La recombinaison s’est produite environ 380 000 ans après le Big Bang, et puisque la lumière émise à l’époque n’a ensuite presque plus interagi avec la matière, elle se propage depuis 14 milliards d’années à travers l’Univers : c’est cette lumière qui constitue le rayonnement fossile. Comme je vous le disais, ce rayonnement n’est donc pas exactement une image de la naissance de l’Univers, mais plutôt de ce que ce dernier était à l’âge de 380 000 ans.

Un rayonnement glacial

Pour mieux comprendre la nature du rayonnement fossile, il faut penser à la lumière qu’émettent les objets très chauds : leur couleur dépend de la température. Ainsi un morceau de fer que l’on chauffe va se mettre à rougeoyer, puis devenir orange, jaune et enfin blanc au fur et à mesure que la température augmente. Ce phénomène est en fait très général, et toute matière émet un rayonnement qui dépend de sa température. Ainsi votre corps qui est à 37°C émet lui aussi un rayonnement, mais situé dans le domaine des infra-rouges, et qu’on ne peut révéler qu’avec ces capteurs spéciaux qui équipent les lunettes de vision nocturne des soldats d’élite.

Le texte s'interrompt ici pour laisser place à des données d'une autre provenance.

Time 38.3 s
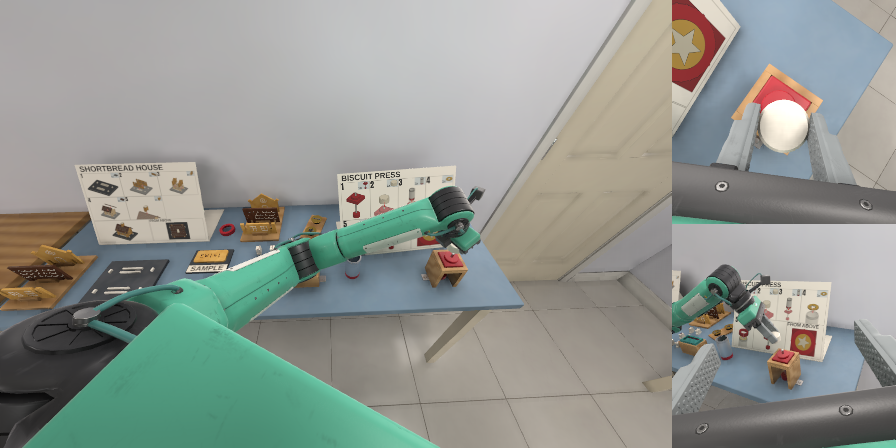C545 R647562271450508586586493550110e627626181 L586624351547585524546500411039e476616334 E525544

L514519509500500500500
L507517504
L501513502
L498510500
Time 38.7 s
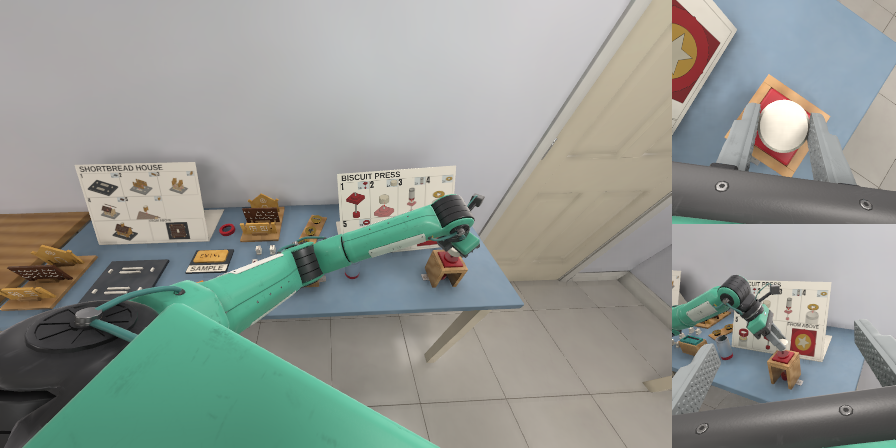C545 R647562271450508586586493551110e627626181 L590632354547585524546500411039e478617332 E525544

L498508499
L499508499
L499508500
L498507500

Revenons au Big-Bang : au moment où a eu lieu la recombinaison, l’Univers était à une température d’environ 3000°C. Si vous aviez pu observer cela à l’époque, vous auriez vu s’échapper une éclatante lumière blanche; et c’est cette lumière qui se propage depuis partout dans l’Univers. Mais il y a un hic : quand on observe le ciel la nuit, on ne voit aucune lumière blanche éclatante ! Que s’est-il passé ? Eh bien maintenant la lumière n’est plus blanche du tout !

spectre_CMBA cause de l’expansion de l’Univers, la longueur d’onde de la lumière a changé et s’est beaucoup allongée (voir mon billet à ce sujet pour en savoir plus). Elle est passée de quelques centaines de nanomètres à quelques millimètres. Le rayonnement ne correspond donc plus du tout aux longueurs d’ondes de la lumière visible, mais à celles que l’on appelle « micro-ondes ». Oui oui, ce sont les mêmes ondes qui sont produites par votre four et qui peuvent réchauffer vos aliments !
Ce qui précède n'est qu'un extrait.